We lifted the boy carefully onto the cart, laying him over the jars of incense and unguents, and set off, travelling as quickly as we dared without aggravating his wounds on the rutted road.

‘What are your perfumes for?’ I asked the drayman, thinking the least I could do was reward his help with conversation.

‘For the dead,’ he said solemnly. ‘The embalmers use them.’

We walked the rest of the way in silence, though mercifully it was a short enough journey. The drayman pulled his cart through the low arch of the monastery gate into a cloistered, whitewashed courtyard, and we laid the boy out on the flagstones. I gave the man two obols for his aid; then he left me.

A monk appeared and stared at me disapprovingly.

‘We are at prayer,’ he told me. ‘Petitioners are heard at the tenth hour.’

‘My petition may not wait that long.’ Too exhausted to argue more decisively, I merely jerked my thumb to where the boy was lying. ‘If the Lord will not hear my plea until then, perhaps your doctor will.’

It may have been a blasphemous suggestion, but I was past caring. The monk tutted, and hurried away.

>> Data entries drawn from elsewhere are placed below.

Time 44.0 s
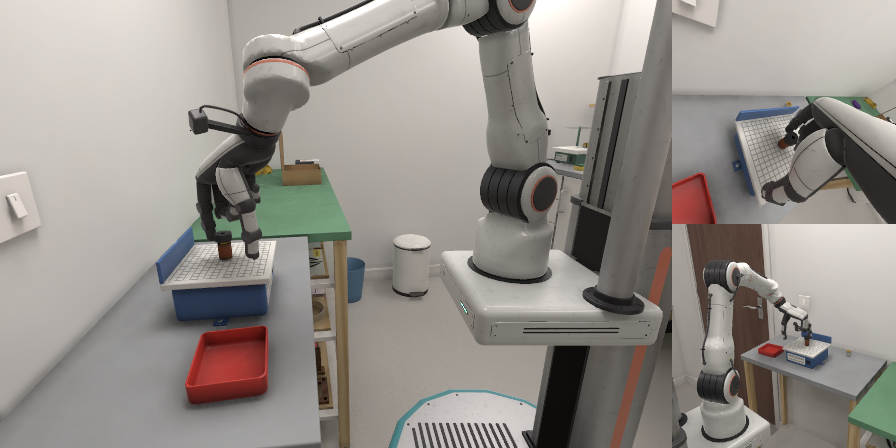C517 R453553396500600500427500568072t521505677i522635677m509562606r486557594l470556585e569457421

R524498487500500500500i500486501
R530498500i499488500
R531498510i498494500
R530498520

The tinny bell in the dome of the church struck eight, and monks began streaming out of the chapel in front of me. All ignored me. I watched them pass with ever-mounting fury, until I thought I would roar out my opinion of their Christian charity to their self-regarding faces. But just then a new figure appeared, a servant girl in an unadorned green dress, with a silken cord tied around her waist. I was surprised to see her, for I would have thought the novices could do whatever chores she performed, but she seemed to have noticed me and for that I was grateful.

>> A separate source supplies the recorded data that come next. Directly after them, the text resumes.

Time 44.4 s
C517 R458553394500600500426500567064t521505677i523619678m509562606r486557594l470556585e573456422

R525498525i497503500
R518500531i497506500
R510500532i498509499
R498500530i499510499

‘You asked for a doctor?’ she said, looking down on me with none of the humility or reserve expected of her sex and her station. I did not care.

‘I did. Can you find me one?’ I forsook the usual forms of courtesy. ‘This boy is dying.’

‘So I see.’ She knelt beside him to put two fingers to his wrist, and laid her palm against his forehead. Her hands, I noticed, were very clean for a servant’s. ‘Has he lost much blood?’

‘All you can see.’ One entire leg was cased in crusted blood. ‘And more. But fetch me a doctor — he will know what to do.’

‘He will indeed.’ She spoke as immodestly as her apparel, this girl, for she wore no palla to wrap her head and shoulders. Though truly, she could not be called a girl, I realised, for her uncovered face and bright eyes held a wisdom and a knowledge that only age can inscribe. Yet she wore her black hair long, tied behind her with a green ribbon like a child’s. And like a child, I saw, she showed no sign of obeying me, but continued to stare with the tactless fascination of the young.